É preciso que os deputados e senadores superem a fixação numa salvação individual nas eleições. Os deputados da extrema direita, segundo a PGR, usam verbas parlamentares para mobilizar o fechamento do próprio Congresso. Não há como se esconder atrás das togas negras do Supremo. É necessária uma frente democrática no próprio Congresso.

“Somos poucos”, dirão os deputados. Mas não importa tanto o número, o importante é começar. Se a pausa acionada com a prisão de Queiroz for entendida como um momento de distensão, uma época para simplesmente deixar andar o processo judicial, ela pode trazer surpresas desagradáveis...

Naturalmente, os processos legais têm de ser acompanhados. Mas os danos ao País continuam a ocorrer. E a chegada de momentos mais dramáticos da crise econômica pede a construção de redes de solidariedade.

Diz a OMS que o mundo sentirá por décadas os efeitos da pandemia de coronavírus. No caso brasileiro, além da pandemia, vamos também sentir por décadas a passagem de Bolsonaro pelo poder.

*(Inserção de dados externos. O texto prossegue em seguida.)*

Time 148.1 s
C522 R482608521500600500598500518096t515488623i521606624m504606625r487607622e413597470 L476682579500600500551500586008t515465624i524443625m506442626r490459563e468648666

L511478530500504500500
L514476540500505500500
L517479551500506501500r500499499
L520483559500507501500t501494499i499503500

No trabalho de reparo dos estragos e reconstrução do futuro não pode haver pausa. Mesmo porque as desgraças não nos abandonam nem no cotidiano. O mínimo que esperamos de novo, nessa pausa, é uma voraz nuvem de gafanhotos que nos invade pelo sul do País.

Um aumento de chances de vitória é uma razão suficiente para intensificar a luta. Quanto menos nos preparamos para ela, mais difícil será o desfecho. Sem necessariamente estabelecer um paralelo com o nazismo, a História dos anos 30 é uma aula sobre as hesitações da democracia diante de um perigo no horizonte.